I want to have a child

I’m not quite sure what happened; I was reading yet another book about dementia and I realised suddenly that having a family is a good thing. I presume this realisation could only happen for me when the family I was brought up in stopped existing. Yes, there still is my alcoholic brother but I don’t have to take care of him, do I?

My family always felt like such a burden to me, with all the problems that they had. We had, I should have said.

And now, suddenly, I feel like the burden is gone. I feel like I can be myself again. And for those couple of minutes I wanted to have a child.
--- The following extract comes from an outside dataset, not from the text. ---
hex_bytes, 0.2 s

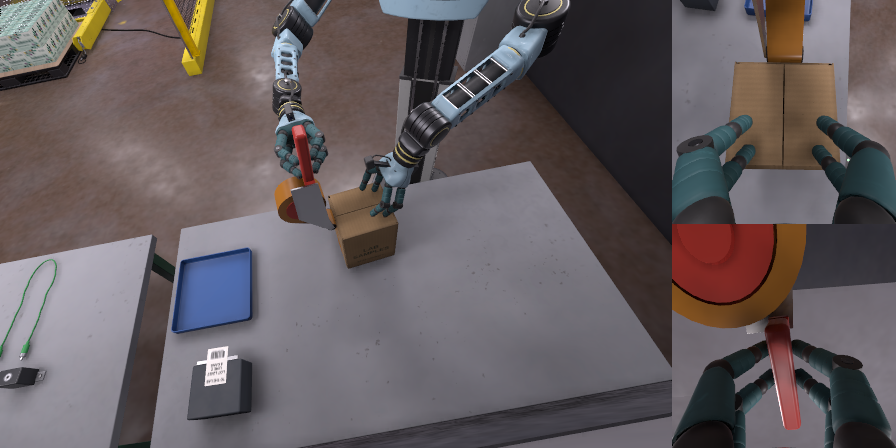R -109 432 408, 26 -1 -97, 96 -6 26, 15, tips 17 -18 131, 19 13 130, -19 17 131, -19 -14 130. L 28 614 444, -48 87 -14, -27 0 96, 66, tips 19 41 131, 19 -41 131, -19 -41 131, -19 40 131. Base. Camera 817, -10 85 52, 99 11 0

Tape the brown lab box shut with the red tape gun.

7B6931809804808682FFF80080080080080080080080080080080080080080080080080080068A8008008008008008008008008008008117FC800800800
Because it’s what normal people, without problems, do: they set up their own families and take care of the children. However, I’ll be 45 in a couple of weeks. That’s a bit late, isn’t it?

But then, if I couldn’t decide to have a child when I was younger, because of too much drama with my parents and brother, should I not be given reasonable adjustments and a chance to make that work somehow?
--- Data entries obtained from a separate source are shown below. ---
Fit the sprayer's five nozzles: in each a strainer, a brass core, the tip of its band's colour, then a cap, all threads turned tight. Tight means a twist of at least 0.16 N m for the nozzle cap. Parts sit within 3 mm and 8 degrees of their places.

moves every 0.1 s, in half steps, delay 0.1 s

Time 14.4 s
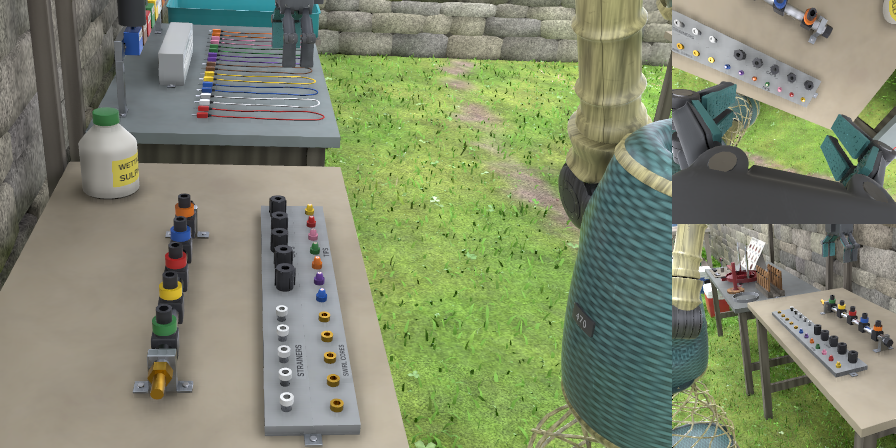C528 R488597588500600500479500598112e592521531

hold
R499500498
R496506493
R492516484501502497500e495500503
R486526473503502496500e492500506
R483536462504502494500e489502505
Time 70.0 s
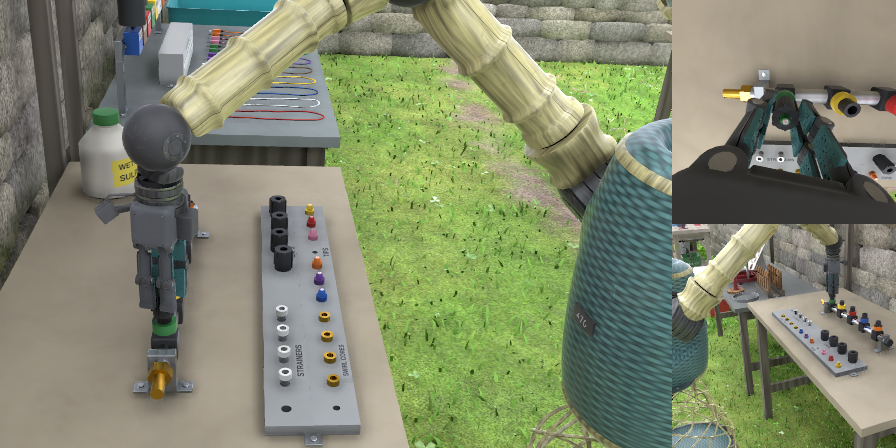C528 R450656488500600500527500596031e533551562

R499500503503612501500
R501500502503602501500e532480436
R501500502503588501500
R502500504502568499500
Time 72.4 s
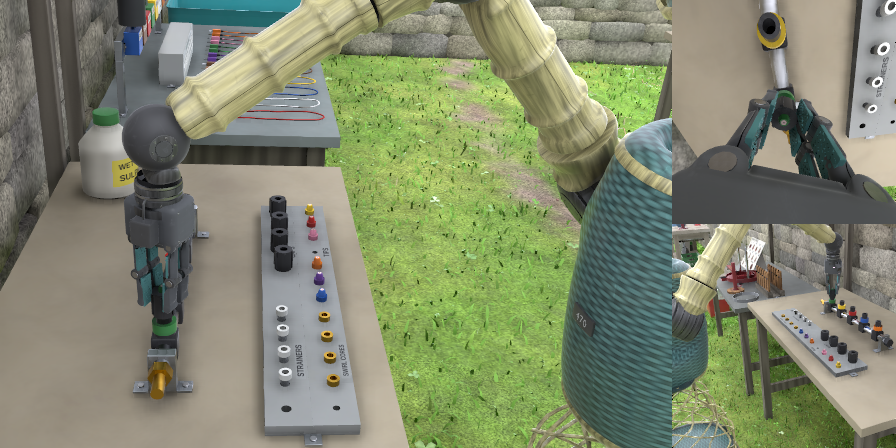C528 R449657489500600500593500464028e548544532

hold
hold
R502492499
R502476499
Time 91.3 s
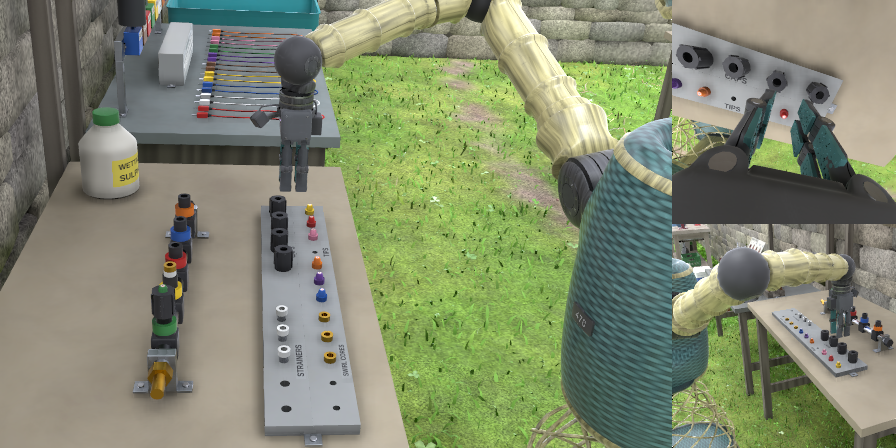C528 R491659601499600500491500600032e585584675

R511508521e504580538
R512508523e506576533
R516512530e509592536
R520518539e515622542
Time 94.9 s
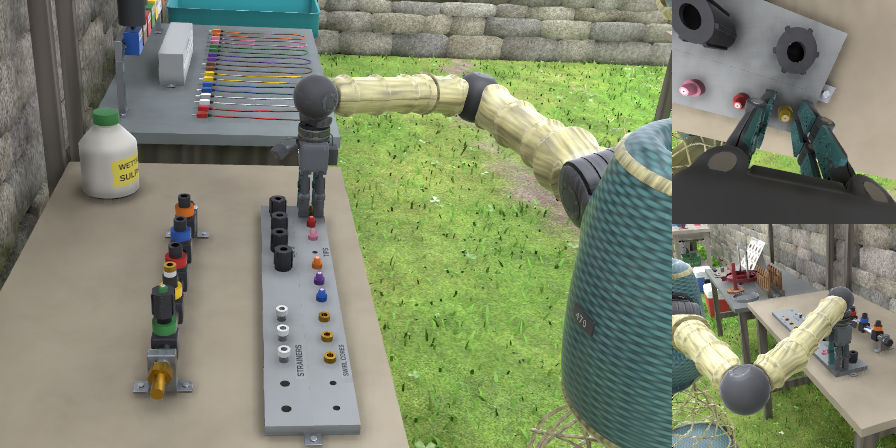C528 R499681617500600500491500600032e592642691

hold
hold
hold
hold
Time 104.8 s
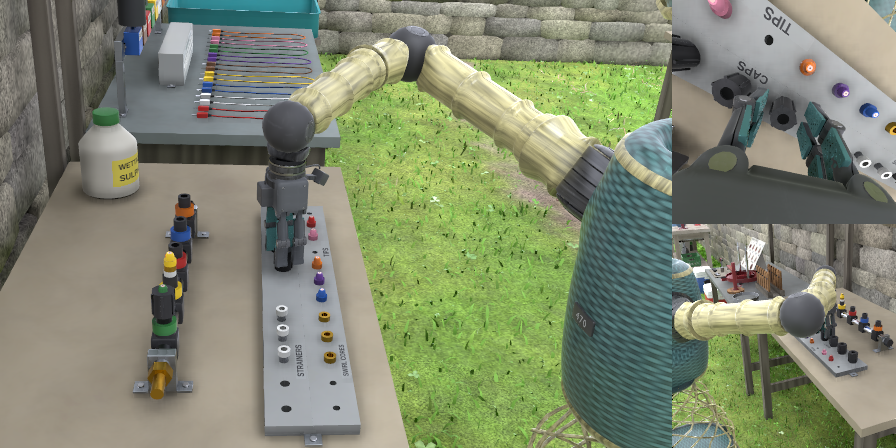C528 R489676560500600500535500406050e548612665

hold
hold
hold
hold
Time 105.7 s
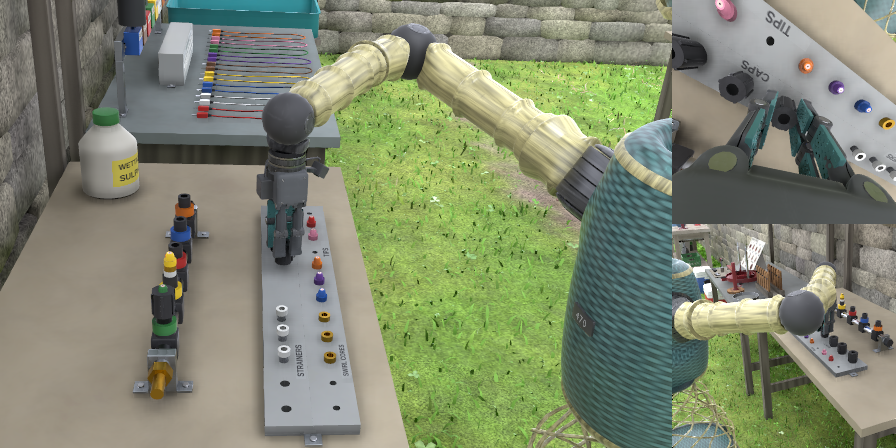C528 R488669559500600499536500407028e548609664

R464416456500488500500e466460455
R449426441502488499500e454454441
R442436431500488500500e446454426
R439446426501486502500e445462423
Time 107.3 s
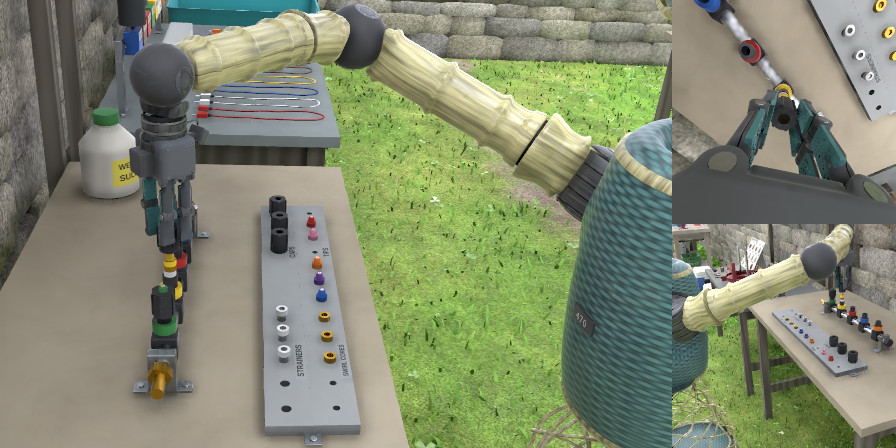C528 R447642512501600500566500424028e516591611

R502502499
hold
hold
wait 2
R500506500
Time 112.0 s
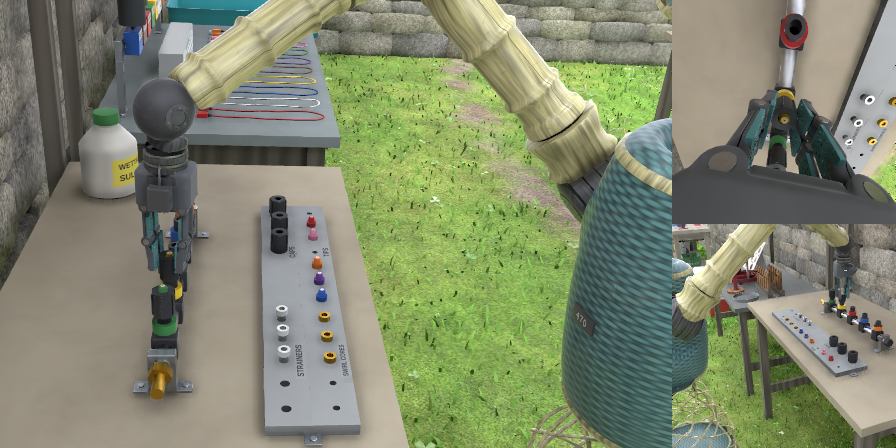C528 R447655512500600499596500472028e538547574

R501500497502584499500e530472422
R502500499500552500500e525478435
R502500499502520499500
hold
Like possibly by adopting a grown up. Someone who’s in their early 20s would be ideal. I wonder whether they’d listen to my advice on life. Like for example ‘don’t drink too much, keep away from drugs and don’t spend too much, but if you have to spend some money before you become a serious adult, it’s better to go travelling than to have a new set of fake eyelashes every two weeks, believe me.’

No, they probably wouldn’t so it may be that I need to find someone who has similar values to mine. Do you know of any scheme that allows to adopt an adult? If you do, please let me know.